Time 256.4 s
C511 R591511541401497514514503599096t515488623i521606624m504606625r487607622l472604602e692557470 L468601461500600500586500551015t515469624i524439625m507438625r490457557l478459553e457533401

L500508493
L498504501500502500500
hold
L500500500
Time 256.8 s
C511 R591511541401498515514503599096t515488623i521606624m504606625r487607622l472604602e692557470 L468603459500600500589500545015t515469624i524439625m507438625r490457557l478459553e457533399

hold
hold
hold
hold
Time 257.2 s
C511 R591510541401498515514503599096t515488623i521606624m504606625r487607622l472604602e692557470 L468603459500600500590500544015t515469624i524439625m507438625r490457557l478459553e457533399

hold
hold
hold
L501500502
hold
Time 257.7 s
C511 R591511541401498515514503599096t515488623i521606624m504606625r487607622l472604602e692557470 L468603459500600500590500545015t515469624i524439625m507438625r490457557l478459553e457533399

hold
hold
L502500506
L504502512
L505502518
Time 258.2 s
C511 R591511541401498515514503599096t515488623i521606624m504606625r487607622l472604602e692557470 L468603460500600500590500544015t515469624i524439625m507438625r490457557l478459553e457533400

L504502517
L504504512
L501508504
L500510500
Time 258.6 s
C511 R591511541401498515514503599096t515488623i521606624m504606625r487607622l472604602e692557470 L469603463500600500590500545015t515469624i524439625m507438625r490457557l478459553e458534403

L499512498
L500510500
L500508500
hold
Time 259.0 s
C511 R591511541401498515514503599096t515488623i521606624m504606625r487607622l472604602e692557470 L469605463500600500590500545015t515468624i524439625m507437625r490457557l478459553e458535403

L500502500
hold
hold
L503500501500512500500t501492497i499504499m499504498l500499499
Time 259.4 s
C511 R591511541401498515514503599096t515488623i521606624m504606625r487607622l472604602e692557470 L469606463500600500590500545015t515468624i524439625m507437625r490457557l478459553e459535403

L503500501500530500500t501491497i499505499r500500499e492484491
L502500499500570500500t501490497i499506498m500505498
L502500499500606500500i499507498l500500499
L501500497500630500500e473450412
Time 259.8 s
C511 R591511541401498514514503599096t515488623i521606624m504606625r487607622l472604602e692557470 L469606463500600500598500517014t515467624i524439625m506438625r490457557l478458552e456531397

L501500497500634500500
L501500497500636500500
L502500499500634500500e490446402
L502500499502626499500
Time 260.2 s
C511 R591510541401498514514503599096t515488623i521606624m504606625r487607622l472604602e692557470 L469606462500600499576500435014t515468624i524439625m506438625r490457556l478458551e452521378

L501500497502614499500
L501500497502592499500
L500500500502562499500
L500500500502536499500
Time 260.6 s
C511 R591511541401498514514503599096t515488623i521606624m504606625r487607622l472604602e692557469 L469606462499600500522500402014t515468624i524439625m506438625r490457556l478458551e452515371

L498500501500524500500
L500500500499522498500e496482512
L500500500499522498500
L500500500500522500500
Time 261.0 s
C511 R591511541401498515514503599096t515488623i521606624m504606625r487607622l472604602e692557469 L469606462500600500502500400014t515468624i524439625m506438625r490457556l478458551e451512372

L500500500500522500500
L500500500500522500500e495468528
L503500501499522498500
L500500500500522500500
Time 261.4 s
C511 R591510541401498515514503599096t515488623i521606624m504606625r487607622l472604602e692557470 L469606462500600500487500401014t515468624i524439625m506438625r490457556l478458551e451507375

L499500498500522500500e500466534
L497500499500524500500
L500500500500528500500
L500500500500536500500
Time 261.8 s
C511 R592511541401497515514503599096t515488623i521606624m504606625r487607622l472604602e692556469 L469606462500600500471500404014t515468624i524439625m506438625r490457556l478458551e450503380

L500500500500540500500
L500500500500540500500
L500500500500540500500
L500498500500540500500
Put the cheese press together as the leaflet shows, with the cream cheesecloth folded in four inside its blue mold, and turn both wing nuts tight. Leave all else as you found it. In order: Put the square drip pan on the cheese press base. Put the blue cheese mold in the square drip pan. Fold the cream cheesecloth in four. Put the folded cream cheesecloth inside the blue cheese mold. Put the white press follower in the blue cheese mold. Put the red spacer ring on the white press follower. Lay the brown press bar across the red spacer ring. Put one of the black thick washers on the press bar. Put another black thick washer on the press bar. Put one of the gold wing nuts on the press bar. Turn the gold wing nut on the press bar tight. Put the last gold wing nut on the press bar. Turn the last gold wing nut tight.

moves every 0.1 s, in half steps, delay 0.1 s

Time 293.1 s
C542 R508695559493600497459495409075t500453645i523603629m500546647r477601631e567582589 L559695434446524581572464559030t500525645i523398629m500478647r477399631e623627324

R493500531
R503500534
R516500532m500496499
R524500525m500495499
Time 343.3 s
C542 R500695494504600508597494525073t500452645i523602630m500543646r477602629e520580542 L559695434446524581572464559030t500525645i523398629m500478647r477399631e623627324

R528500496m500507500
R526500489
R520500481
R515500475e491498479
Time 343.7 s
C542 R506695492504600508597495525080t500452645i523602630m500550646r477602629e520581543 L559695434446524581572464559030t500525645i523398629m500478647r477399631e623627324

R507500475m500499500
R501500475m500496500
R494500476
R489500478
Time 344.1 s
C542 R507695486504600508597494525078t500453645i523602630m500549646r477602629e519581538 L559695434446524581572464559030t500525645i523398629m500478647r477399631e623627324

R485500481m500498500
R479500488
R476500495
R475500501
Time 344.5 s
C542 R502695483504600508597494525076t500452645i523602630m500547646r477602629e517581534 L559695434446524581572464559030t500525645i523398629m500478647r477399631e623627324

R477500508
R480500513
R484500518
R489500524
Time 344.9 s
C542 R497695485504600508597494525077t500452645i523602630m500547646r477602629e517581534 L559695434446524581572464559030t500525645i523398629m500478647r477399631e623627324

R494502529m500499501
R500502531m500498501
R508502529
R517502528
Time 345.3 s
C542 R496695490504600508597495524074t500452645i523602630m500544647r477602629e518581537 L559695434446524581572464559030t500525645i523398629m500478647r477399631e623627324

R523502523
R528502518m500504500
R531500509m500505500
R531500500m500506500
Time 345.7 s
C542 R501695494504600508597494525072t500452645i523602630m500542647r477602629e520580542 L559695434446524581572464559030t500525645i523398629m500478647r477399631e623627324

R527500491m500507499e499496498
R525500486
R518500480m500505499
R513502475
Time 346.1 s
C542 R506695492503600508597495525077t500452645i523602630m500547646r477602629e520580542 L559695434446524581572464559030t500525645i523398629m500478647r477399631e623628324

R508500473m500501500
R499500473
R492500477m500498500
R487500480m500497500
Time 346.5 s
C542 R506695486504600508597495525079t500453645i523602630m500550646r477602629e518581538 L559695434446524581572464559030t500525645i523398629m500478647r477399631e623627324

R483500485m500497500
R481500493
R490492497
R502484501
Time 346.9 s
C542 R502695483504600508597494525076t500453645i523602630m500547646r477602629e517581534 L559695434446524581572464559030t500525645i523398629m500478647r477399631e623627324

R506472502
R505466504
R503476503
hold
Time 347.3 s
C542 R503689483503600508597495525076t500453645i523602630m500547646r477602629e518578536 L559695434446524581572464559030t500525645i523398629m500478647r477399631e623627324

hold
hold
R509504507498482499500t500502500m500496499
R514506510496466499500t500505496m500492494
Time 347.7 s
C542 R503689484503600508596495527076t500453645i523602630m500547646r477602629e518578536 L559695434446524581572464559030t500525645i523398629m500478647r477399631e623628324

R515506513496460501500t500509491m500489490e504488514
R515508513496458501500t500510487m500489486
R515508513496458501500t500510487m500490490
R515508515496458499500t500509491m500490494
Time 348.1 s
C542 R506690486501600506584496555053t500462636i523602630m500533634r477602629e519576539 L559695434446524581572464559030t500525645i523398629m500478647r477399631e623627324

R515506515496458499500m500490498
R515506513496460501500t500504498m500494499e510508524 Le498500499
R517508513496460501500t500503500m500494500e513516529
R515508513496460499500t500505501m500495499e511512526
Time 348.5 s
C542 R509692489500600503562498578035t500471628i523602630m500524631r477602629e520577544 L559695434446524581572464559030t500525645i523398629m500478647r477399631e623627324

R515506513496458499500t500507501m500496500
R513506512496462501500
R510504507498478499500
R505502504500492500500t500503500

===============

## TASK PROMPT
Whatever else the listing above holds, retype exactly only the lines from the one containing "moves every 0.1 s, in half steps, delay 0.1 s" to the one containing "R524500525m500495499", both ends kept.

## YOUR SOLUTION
moves every 0.1 s, in half steps, delay 0.1 s

Time 293.1 s
C542 R508695559493600497459495409075t500453645i523603629m500546647r477601631e567582589 L559695434446524581572464559030t500525645i523398629m500478647r477399631e623627324

R493500531
R503500534
R516500532m500496499
R524500525m500495499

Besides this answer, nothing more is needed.